Jornal GGN – Reportagem de O Globo publicada na noite desta quinta-feira (8) mostra que a primeira e última vez que um presidente teve contas rejeitadas em parecer do Tribunal de Contas da União foi Getúlio Vargas, às vésperas do Estado Novo. No final da década de 1930, o ministro do TCU Francisco Thompson Flores apontou pagamento de despesas sem aprovação prévia pela Controladoria Central da República, órgão que organizava as contas da Fazenda. A reação de Vargas foi emitir um decreto afastando Flores do cargo. 

Nos últimos anos, Collor, Fernando Henrique Cardoso e Lula tiveram contas aprovadas com ressalvas pelo TCU. Em alguns casos, descumpriram a lei de licitações e a aplicação do mínimo constitucional em áreas como saúde e educação. Dilma Rousseff hoje é alvo do órgão fiscalizador por ter atrasado o pagamento de bancos oficiais para melhorar as contas do exercício fiscal de 2014. O Ministério Público entendeu que isso fere a Lei de Responsabilidade Fiscal. O TCU dá sinais de que irá rejeitar as contas e encaminhar o parecer ao Congresso, onde a possível decisão desfavorável à Dilma pode ou não ser revertida.

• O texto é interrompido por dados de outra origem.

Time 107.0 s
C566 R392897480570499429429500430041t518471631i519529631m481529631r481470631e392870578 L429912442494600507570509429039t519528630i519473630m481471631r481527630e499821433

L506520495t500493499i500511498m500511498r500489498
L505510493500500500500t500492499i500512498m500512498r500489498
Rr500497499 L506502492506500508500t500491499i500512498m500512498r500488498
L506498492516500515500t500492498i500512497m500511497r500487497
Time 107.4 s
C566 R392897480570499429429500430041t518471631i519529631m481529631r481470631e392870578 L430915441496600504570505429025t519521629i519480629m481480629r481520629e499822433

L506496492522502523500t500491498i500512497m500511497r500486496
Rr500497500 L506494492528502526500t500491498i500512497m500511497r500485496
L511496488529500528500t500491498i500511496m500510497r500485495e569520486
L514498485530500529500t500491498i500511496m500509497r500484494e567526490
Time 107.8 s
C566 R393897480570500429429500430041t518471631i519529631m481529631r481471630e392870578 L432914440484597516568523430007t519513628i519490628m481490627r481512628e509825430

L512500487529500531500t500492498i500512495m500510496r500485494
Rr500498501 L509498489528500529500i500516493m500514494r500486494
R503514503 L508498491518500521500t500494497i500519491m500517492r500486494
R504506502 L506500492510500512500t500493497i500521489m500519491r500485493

Liderada pelo PSDB de Aécio Neves, a oposição torce para que a rejeição das contas chege ao Congresso e seja rejeitadas pelos parlamentares. Dessa forma, o partido poderia ter base para um pedido de impeachment por crime de responsabilidade fiscal. 

Na História do Brasil, só Getúlio Vargas tem as contas rejeitadas pelo TCU

Marlen Couto*

De O Globo

Ministro é afastado do Tribunal no Estado Novo. Presidentes Collor, Fernando Henrique, Lula e Dilma travam embates com órgão responsável por fiscalizar as contas do governo

Já na década de 1930, o debate sobre irregularidades nas contas do governo brasileiro estava em pauta e ocupava as manchetes dos jornais. Em 27 de abril de 1937, durante o mandato do presidente Getúlio Vargas, o também gaúcho Francisco Thompson Flores, vice-presidente do Tribunal de Contas da União (TCU), constatava o desrespeito às leis orçamentárias cometido pela Contadoria Central da República, responsável na época por organizar as contas federais no Ministério da Fazenda. Em decisão unânime e até hoje única na História do Brasil, as contas do governo Vargas foram rejeitadas pelo órgão fiscalizador.

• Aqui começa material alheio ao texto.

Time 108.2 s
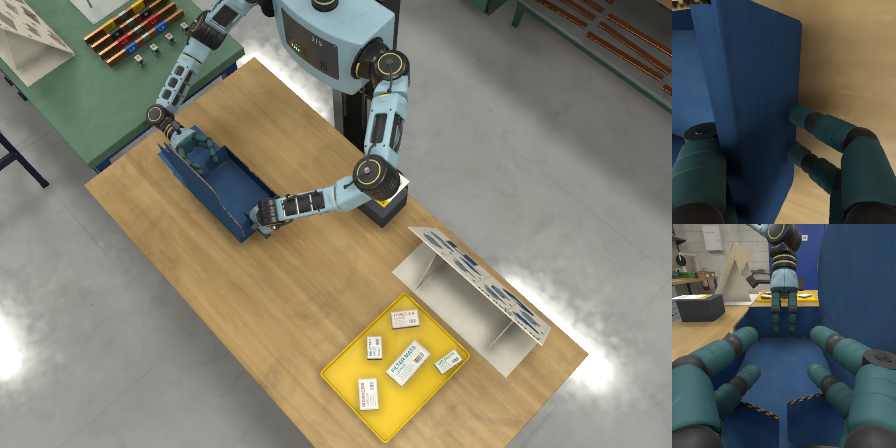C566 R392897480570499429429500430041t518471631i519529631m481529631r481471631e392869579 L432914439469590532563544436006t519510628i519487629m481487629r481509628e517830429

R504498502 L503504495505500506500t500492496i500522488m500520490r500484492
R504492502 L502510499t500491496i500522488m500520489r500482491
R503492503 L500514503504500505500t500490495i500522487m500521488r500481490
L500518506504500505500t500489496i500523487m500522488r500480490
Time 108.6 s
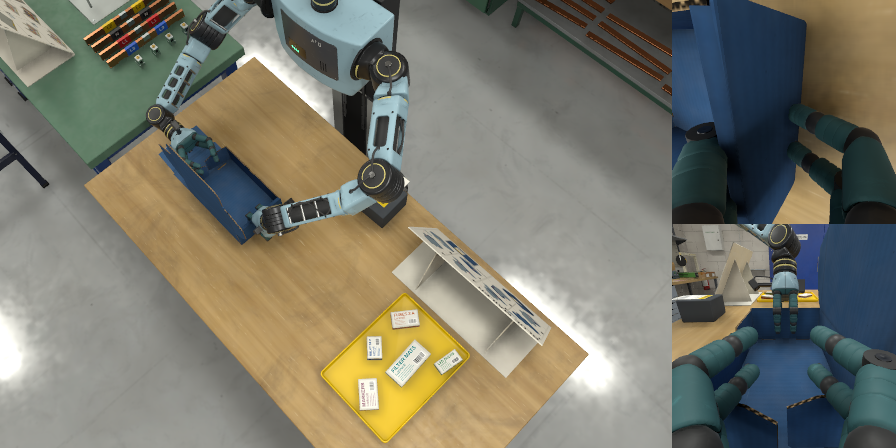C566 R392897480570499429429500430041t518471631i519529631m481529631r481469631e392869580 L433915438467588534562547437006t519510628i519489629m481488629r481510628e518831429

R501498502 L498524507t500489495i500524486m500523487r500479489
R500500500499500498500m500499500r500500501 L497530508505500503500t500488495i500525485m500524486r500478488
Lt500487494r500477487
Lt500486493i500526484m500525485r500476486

Segundo reportagem do GLOBO, um “longo e minucioso relatório” sobre a gestão financeira do ano de 1936 apontava o pagamento de despesas sem aprovação prévia. “Tem se tornado um uso, e actualmente um abuso, os pagamentos por conta do crédito do Thesouro, no Banco do Brasil, pela expedição de um simples cheque do Ministério da Fazenda”, dizia o documento. A atuação independente do ministro ocorreu às vésperas da implantação da ditadura do Estado Novo (1937-45), iniciado com a quarta Constituição brasileira, apelidada de “Polaca” e outorgada em novembro daquele ano. Vargas só voltaria ao posto em um governo democrático no ano de 1951. Ainda assim, a rejeição das contas e o parecer do ministro do TCU Thompson Flores não passaram despercebidos. Ainda no Estado Novo, em 26 de abril de 1945, um decreto presidencial de Vargas o colocou em disponibilidade, o que significou seu afastamento do cargo público.

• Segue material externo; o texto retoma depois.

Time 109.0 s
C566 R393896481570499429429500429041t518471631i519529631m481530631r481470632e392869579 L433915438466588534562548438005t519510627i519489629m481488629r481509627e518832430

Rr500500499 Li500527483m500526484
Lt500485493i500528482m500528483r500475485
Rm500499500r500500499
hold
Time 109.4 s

Na história recente, a tensão entre o governo e o TCU foi recorrente. No período de redemocratização do país, após o fim da ditadura (1964-85), a pedido do presidente José Sarney, foi lançada a “Operação Transparência”. Era uma ação de fiscalização em autarquias e empresas públicas com o objetivo de assegurar o corte orçamentário previsto no Plano de Controle Macroeconômico. A operação integrava ainda a proposta de desburocratizar o TCU, até então caracterizado pela morosidade e falta de poder.

No início da década de 1990, as contas do governo do presidente Fernando Collor de Mello foram “aprovadas com falhas” em parecer do órgão. Entre as irregularidades, de acordo com apuração do GLOBO, estavam a emissão de papel moeda em limites superiores ao permitido e um valor de recursos do Tesouro Nacional utilizado sem licitação e 93% superior aos gastos efetivamente realizados. Na ocasião, o jornal ressaltava que, em quase seis décadas, o TCU havia rejeitado apenas os números apresentados por Getúlio Vargas.

No primeiro mandato de Fernando Henrique Cardoso, as ressalvas também apareceram na avaliação do TCU sobre as contas de 1996. Um relatório destacava a diminuição dos gastos em áreas prioritárias, como saúde, educação, cultura e saneamento, em relação ao ano anterior. No início do governo de Luiz Inácio Lula da Silva, em 2003, as críticas se voltaram à baixa média de renda dos trabalhadores e à queda nas verbas para a saúde. As contas foram aprovadas com 22 ressalvas e dez recomendações.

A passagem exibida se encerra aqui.